Introduction
LinkedIn gives you three core outreach paths: send a connection request with a note, burn an InMail credit, or message an Open Profile for free. Most teams default to whichever one their tool happens to use, and never compare the conversion math. This post lays out reply rates, cost-per-conversation, weekly limits, and when to pick which.
The Three Channels at a Glance
- Connection request: Free, ~100/wk limit, 25–35% accept rate, 300-character note, requires accept first.
- InMail: $5–12/credit, plan-capped, 10–18% reply rate, 2,000-char body + subject, no prior contact needed.
- Open Profile InMail: Free, unlimited, 18–30% reply rate, 2,000-char body + subject, no prior contact, lands in primary inbox.
Reply Rate Benchmarks (2026)
From our analysis of ~2.4M outbound messages across Quicklead customer campaigns over the past 12 months:
- Cold connection request + note: 11% median, 24% top decile
- Standard InMail: 12% median, 22% top decile
- Open Profile InMail: 23% median, 38% top decile
Open Profile InMails outperform standard InMails because: Open Profile users want to be reached; subject + 2,000-character body lets you build context; messages land in the primary inbox.

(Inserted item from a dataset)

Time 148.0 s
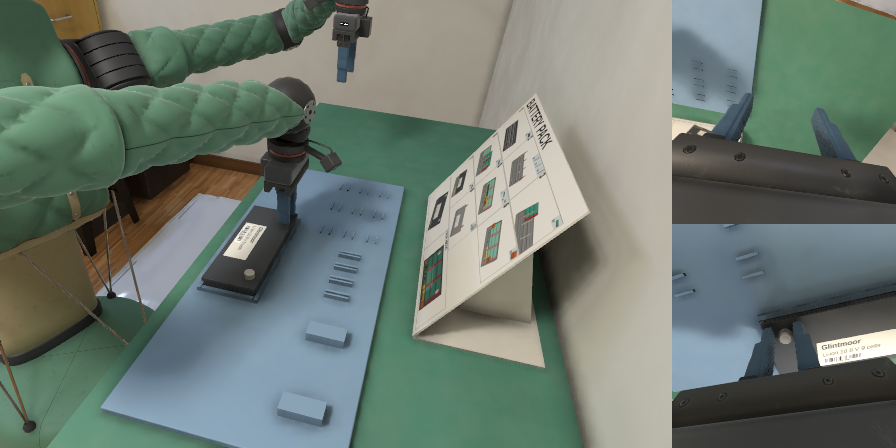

Cost-per-Conversation Math
Assume a 1,000-prospect campaign, $10/InMail credit. Connection requests: 1,000 sends, 110 replies, $0 cost. Standard InMail: 1,000 sends, 120 replies, $10,000 spend, $83/reply. Manual Open Profile (~20% of list): 200 sends, 46 replies, $0.
Now overlay Open Profile auto-detection on top of a connection-request campaign: 800 connection requests + 200 Open Profile InMails = 134 total replies. That's a 22% lift over connection requests alone, for $0.
When to Use Each Channel — Decision Tree
- Is the prospect a 1st-degree connection? → Free DM.
- Is their profile Open? → Open Profile InMail (free).
- Is the prospect Open to Work? → Free Recruiter message.
- Otherwise → Send connection request + note → InMail if rejected after 14 days.
This routing logic is what Quicklead's Open Profile InMail feature automates — every prospect is auto-routed to the cheapest valid channel.
When Is InMail Still the Right Call?
Don't write off paid InMail. Use it for high-value, hard-to-reach buyers (CRO/CFO of a $1B+ company who isn't Open and won't accept invites); time-sensitive outreach where you can't wait for an invite to accept; recruiting executives who turn off Open Profile for noise reasons.
For everyone else, Open Profile is the better default.
See the Routing Logic Live
Book a 20-minute Quicklead demo — we'll show you which channel each prospect should go through automatically.
Frequently Asked Questions
Q: Is Open Profile InMail better than regular InMail?
For reply rate and cost, yes — Open Profile averages 23% reply vs 12% for standard InMail, at $0 vs $10/message.
Q: Should I send a connection request or an Open Profile InMail?
If Open Profile is on, send the InMail — it's free and bypasses the accept step.
Q: Can I send both a connection request and an Open Profile InMail to the same person?
Yes. Many teams use Open Profile InMail as the opener.
Q: Do Open Profile InMails count against the weekly invite cap?
No. They're a separate channel.
Q: Why is the reply rate higher on Open Profile?
Open Profile users opted in to direct messages and read their primary inbox.